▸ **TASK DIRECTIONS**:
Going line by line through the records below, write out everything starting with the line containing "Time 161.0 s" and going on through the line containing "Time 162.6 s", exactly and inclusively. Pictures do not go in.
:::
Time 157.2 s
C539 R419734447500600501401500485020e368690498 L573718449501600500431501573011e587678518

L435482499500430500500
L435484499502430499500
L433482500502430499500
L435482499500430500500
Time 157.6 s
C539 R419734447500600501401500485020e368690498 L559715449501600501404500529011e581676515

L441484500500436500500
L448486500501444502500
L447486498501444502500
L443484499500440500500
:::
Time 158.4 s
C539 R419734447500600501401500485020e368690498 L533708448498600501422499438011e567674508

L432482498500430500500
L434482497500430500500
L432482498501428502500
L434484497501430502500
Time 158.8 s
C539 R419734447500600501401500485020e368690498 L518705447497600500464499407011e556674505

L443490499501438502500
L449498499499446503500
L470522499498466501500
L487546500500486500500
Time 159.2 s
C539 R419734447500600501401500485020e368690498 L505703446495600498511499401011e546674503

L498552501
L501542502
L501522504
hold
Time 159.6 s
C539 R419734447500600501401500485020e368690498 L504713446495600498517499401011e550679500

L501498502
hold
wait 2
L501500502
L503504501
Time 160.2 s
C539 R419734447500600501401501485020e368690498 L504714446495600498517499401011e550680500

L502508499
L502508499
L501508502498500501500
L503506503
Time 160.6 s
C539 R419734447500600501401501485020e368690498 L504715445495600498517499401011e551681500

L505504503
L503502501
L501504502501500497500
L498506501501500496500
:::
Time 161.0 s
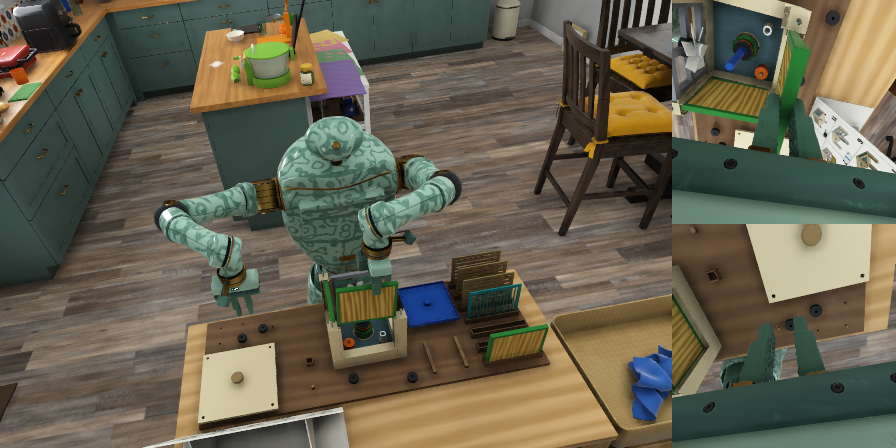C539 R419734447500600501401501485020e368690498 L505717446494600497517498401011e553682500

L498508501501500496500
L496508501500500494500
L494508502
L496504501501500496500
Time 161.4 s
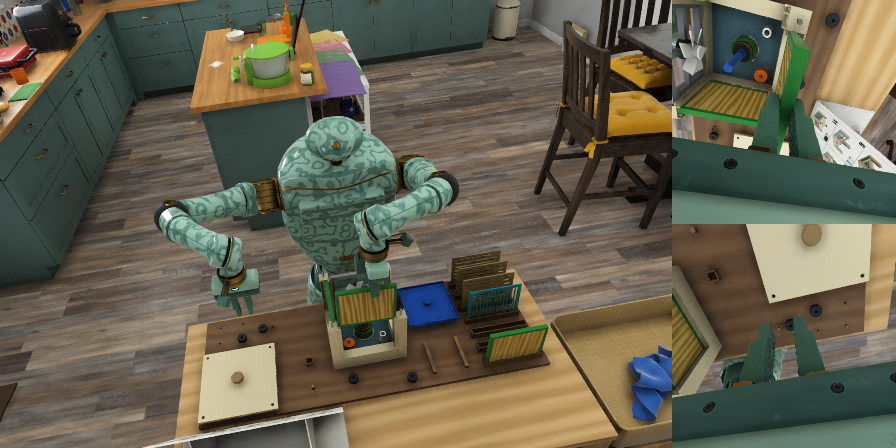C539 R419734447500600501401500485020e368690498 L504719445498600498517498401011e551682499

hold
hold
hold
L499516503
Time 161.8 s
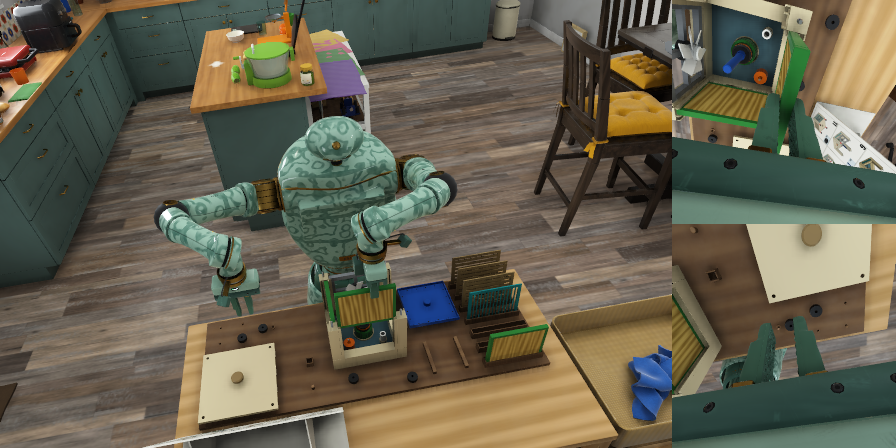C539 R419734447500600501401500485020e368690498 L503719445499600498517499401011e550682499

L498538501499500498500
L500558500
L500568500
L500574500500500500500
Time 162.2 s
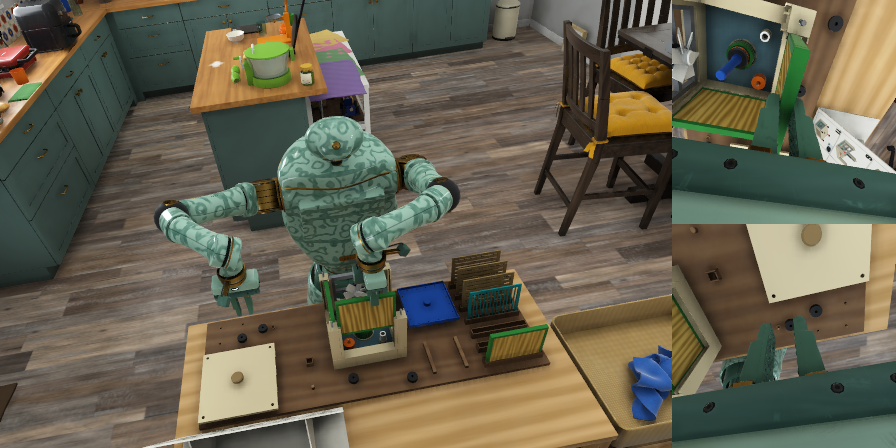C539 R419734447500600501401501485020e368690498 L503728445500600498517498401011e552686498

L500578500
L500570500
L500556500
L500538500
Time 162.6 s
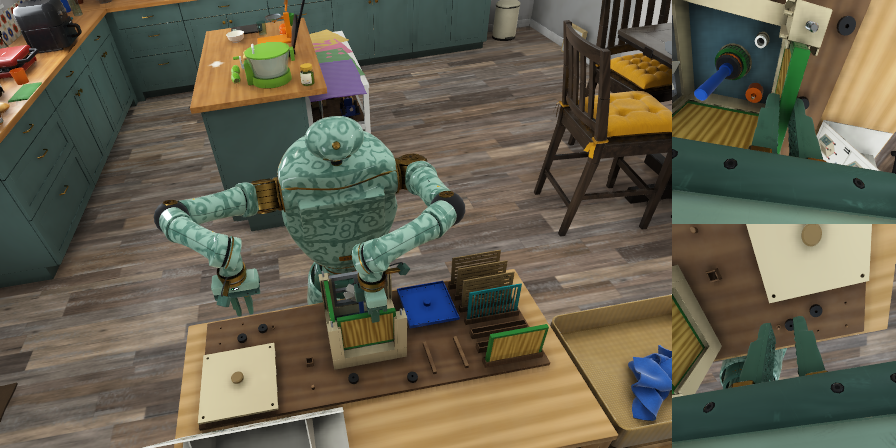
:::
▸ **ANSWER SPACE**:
Time 161.0 s
C539 R419734447500600501401501485020e368690498 L505717446494600497517498401011e553682500

L498508501501500496500
L496508501500500494500
L494508502
L496504501501500496500
Time 161.4 s
C539 R419734447500600501401500485020e368690498 L504719445498600498517498401011e551682499

hold
hold
hold
L499516503
Time 161.8 s
C539 R419734447500600501401500485020e368690498 L503719445499600498517499401011e550682499

L498538501499500498500
L500558500
L500568500
L500574500500500500500
Time 162.2 s
C539 R419734447500600501401501485020e368690498 L503728445500600498517498401011e552686498

L500578500
L500570500
L500556500
L500538500
Time 162.6 s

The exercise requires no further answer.